I. Geltungsbereich, Vertragsschluss


§ 1 Anwendbarkeit

Die nachfolgenden Bedingungen finden Anwendung auf alle Verträge (nachfolgend „Einzelaufträge“ bzw. „Einzelauftrag“ genannt), bei denen sich die Saxonia Systems AG (SAXONIA) zur Erbringung von Planung-, Entwurfs-, Entwicklungs- und Beratungsleistungen für Software und IT-Projekte verpflichtet, unabhängig davon, ob SAXONIA zur Erbringung einer Dienstleistung (Dienstvertrag), zur Erzielung eines Leistungserfolgs (Werkvertrag) oder zur Lieferung einer Sache bzw. eines Rechtes (Kaufvertrag) verpflichtet ist.

Diese Bedingungen finden auf die Überlassung von Standardsoftware sowie auf die Vermittlung von fremder Software und die Vermittlung von Programmierleistungen keine Anwendung.

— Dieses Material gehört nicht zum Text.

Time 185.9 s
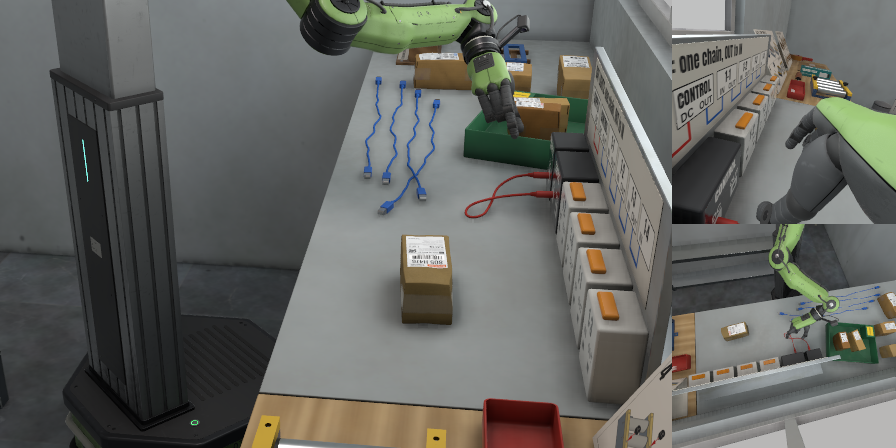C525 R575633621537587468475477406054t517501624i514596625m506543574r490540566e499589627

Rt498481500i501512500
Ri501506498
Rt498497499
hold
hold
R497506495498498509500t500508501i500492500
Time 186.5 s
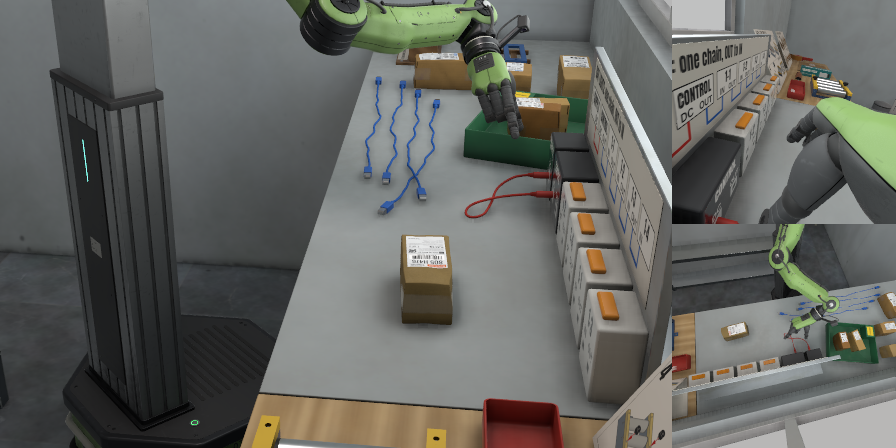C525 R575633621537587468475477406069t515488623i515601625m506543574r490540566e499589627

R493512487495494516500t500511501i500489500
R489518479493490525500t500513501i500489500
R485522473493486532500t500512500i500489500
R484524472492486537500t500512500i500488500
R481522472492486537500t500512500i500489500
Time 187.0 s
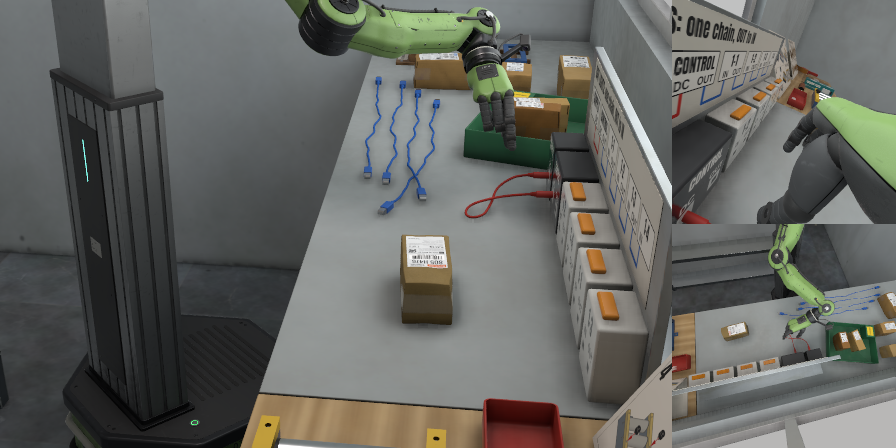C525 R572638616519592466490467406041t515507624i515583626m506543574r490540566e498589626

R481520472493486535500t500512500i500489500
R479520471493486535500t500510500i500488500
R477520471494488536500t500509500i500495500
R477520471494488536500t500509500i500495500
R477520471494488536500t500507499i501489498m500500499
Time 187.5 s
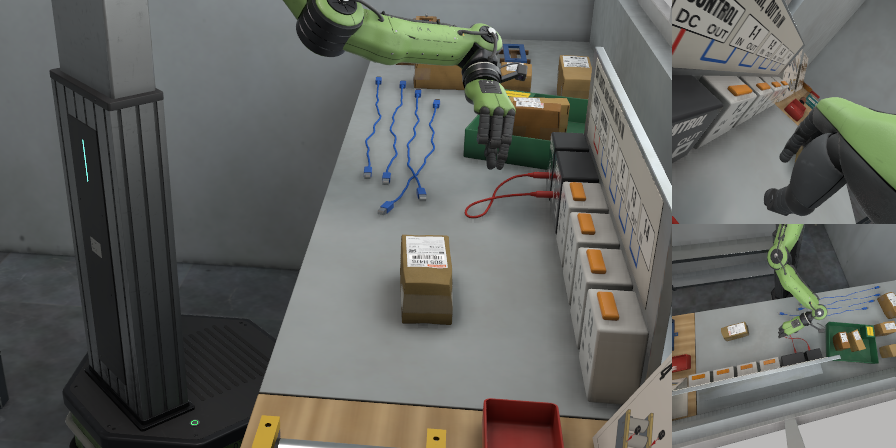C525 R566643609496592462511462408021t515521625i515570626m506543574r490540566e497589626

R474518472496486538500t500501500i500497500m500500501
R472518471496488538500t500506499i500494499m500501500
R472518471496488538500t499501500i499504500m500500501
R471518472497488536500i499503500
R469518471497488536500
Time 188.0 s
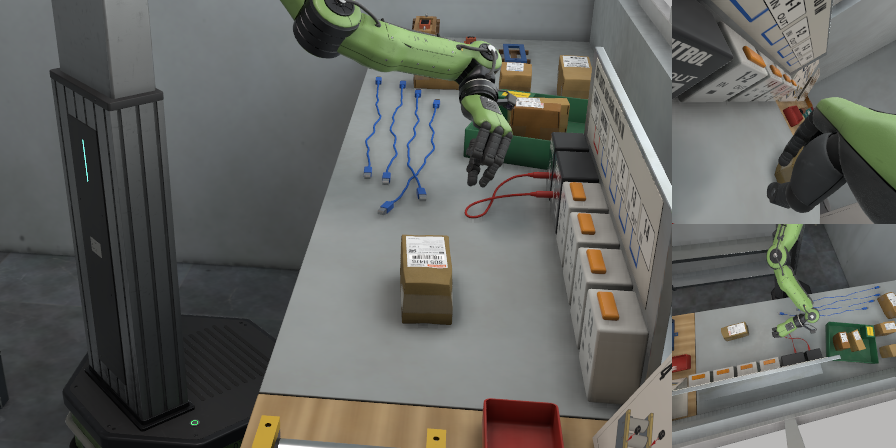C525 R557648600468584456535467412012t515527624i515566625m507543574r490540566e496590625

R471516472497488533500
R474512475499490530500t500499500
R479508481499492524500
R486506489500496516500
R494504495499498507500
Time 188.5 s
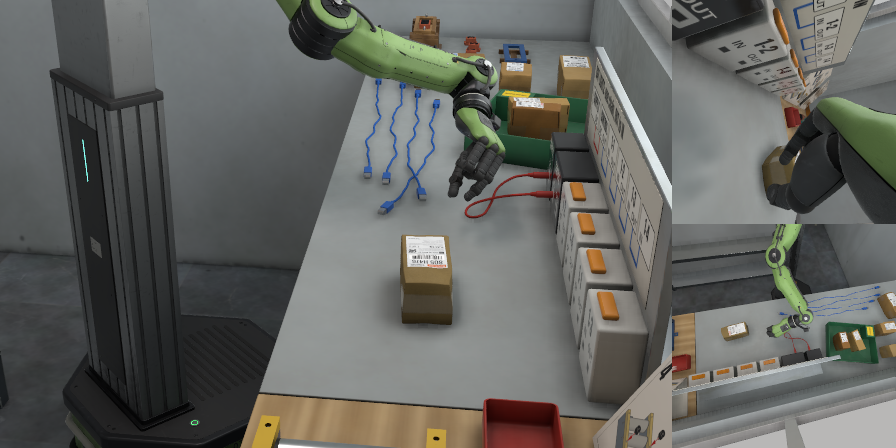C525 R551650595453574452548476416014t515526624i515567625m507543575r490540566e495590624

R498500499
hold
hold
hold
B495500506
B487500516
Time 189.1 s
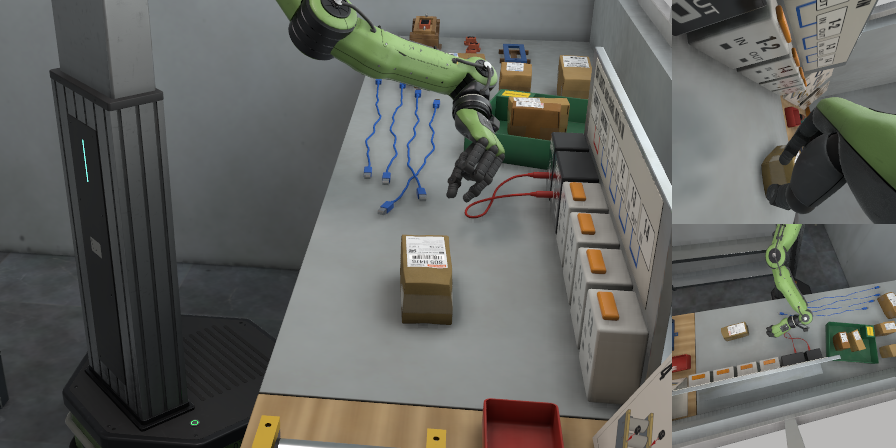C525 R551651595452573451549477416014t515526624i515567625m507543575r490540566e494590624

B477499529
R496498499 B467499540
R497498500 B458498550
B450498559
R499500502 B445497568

Abweichende Allgemeine Geschäftsbedingungen des Auftraggebers finden keine Anwendung. Dies gilt auch dann, wenn SAXONIA diesen nicht ausdrücklich widerspricht.

§ 2 Vertragsabschluss, Einbeziehung der Bedingungen

2.1 Angebote von SAXONIA sind freibleibend.

2.2 SAXONIA ist zur Leistungserbringung nur verpflichtet, wenn beide Parteien unter Bezugnahme auf diese Bedingungen dem Abschluss eines Einzelauftrags wirksam zugestimmt haben.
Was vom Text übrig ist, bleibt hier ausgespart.